Her head felt like it was beginning to spin. “I feel dizzy.”

“That’s to be expected. Scoot up the table and lie down. That will ease the dizziness.”

He pulled out the leg extension, an she repositioned herself and stretched out on the table.

“So, when are you going to do the surgery?”

“Oh, Gail, I would never touch you or anyone else with a scalpel. I’m not a surgeon. I’m not even a real doctor.”

She tried to get up, but nearly barfed. “So, I just paid five thousand dollars to a couple of scam artists?”

“No, no, no. Hear me out.”

Her speech was beginning to slur. “Well, I don’t have much choice about that, do I?”

“How old do you think I am? Tell me the truth.”


“I’m sixty-seven.”

“No way.”

“Yes.” He grinned. “You see, Gail, a couple of years ago I was on a Brazilian Rainforest tour and I drank water from this creek. Our tour guide saw me and told me to stop.
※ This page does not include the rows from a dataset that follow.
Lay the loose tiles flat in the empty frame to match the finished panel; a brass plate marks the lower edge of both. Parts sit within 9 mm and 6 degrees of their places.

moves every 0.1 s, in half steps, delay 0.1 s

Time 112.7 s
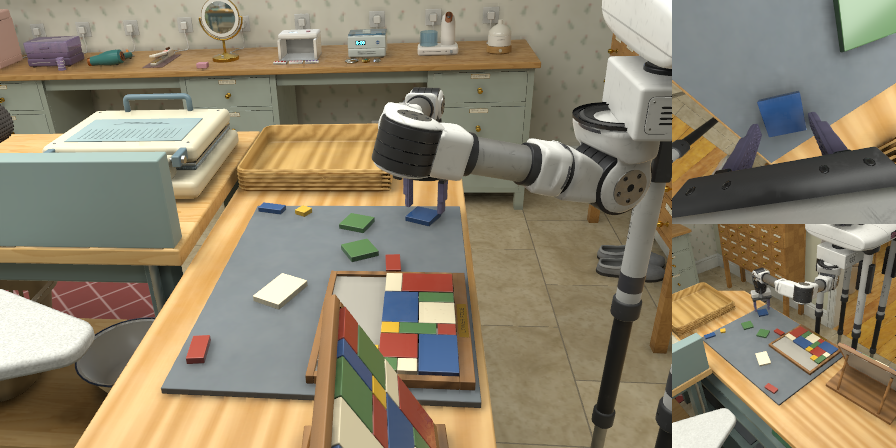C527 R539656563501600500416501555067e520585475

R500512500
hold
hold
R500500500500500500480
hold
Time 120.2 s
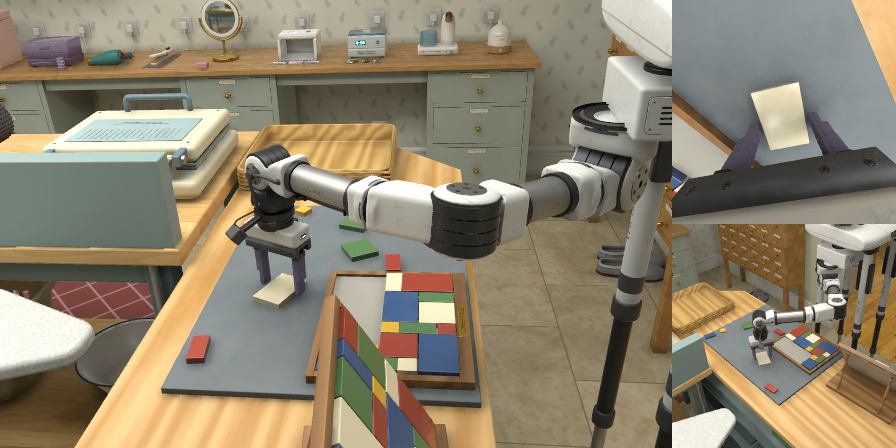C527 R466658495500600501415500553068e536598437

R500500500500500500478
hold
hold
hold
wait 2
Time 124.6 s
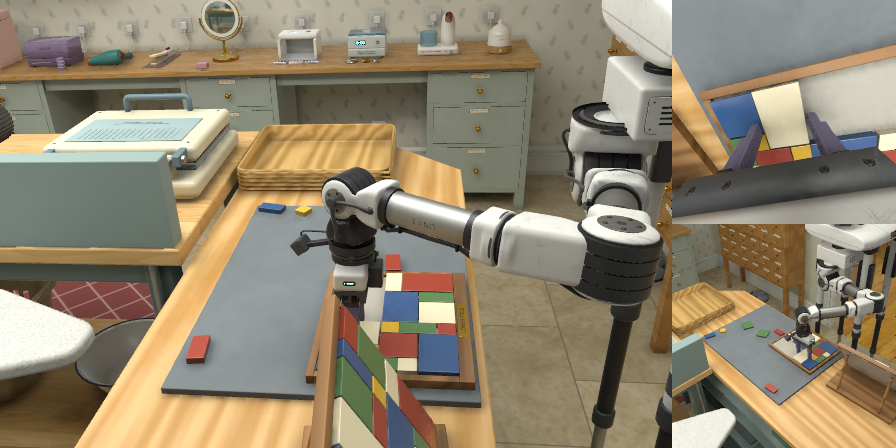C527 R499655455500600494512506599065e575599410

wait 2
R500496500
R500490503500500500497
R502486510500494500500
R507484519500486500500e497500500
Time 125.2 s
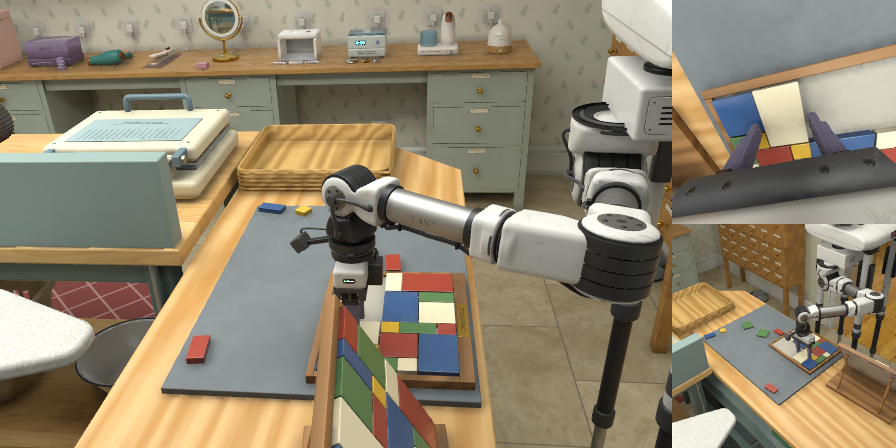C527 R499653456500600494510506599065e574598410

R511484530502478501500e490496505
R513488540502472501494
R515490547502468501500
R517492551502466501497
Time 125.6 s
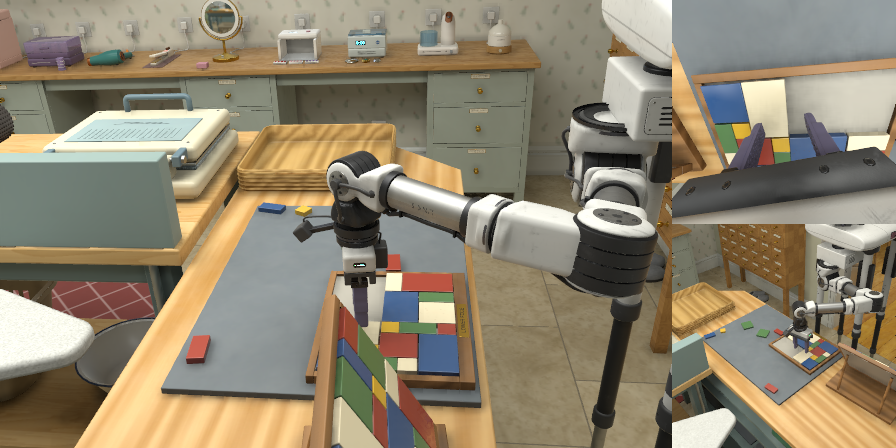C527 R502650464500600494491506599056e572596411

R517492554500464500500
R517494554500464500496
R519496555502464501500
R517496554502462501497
He said that the water might not be safe for drinking. That night I caught my flight back to the U.S., and the next morning I looked and felt thirty years younger. At first, I thought I was losing my mind. I kept myself in seclusion for weeks. I lost my job. I didn’t know what to do with myself—until I finally accepted the truth of what had happened: I had stumbled upon a fountain of youth.”

“Well, that’s an amazing story, doc, but it doesn’t do anything for me.”

“Oh, yes it does, because I have the ability to share my good fortune, and I’ve made it my life’s work—for as long as it lasts.”

“So, when are you gonna share it with me?”

“Right now. Please don’t resist or it might not work.”

She felt drunk. “I’m a big old ugly chunk of clay, doc. Mold me into something young and beautiful.”

He leaned down. His eyes twinkled like stars—or maybe it was the drug.

He gave her a long, passionate kiss, and she loved it.

He said, “Thank you for allowing me to share my gift with you.”

“You’re welcome, doc…” The drug was quickly pulling her under. She felt herself melting into the table.


Gail strode into the bar.

Joy waved her over to her table.

Gail sat down. “Well, what do think?”

“Oh, crap! You look younger than me!”

Gail laughed.

“Can you believe it worked?” Joy asked.

“No. I keep looking in the mirror and I still don’t believe it. And my whole body feels firm. Definitely the best five thousand dollars I’ve ever spent.”

“Me too.”

They giggled.

Gail leaned in. “But why didn’t you tell me what he was going to do? You know—the kiss.”

Joy looked confused. “What kiss?”

Gail was stunned. “Are you kidding me?”

Joy cracked up. “Yes, I’m kidding you.”

“It was amazing.”

“I know, right?”

“I can’t tell you the last time I’ve been kissed like that,” Gail said.

“Your ex-husband?”

“Yeah—a long time ago.”

“But remember: you were under the influence of that drug at the time,” Joy said.

“Then, give me some more of that drug. It was fantastic.”


“I feel kind of guilty, though,” Gail said.

“About what?”

“The doctor left a few of his business cards next to my purse, but I’m never gonna tell anybody how I got this new face and killer bod.”

“Yeah, me either,” Joy said. “I told you, and that’s it. Nobody else. It’ll be our delicious little secret.”

“Then it’s agreed?”


The waitress came by and took their drink orders and walked away.

Joy said, “Although…I may have to tell my sister so we can look about the same age.”

“Yeah, you probably should. And I guess I should tell my daughter because otherwise people are gonna wonder why we look like sisters.”

They laughed.

Joy said, “Yeah, and I need to share it with Mom. She’s seventy, and she’d be thrilled to look and feel like fifty again.”

“Right. I’ll tell my mom about it too.”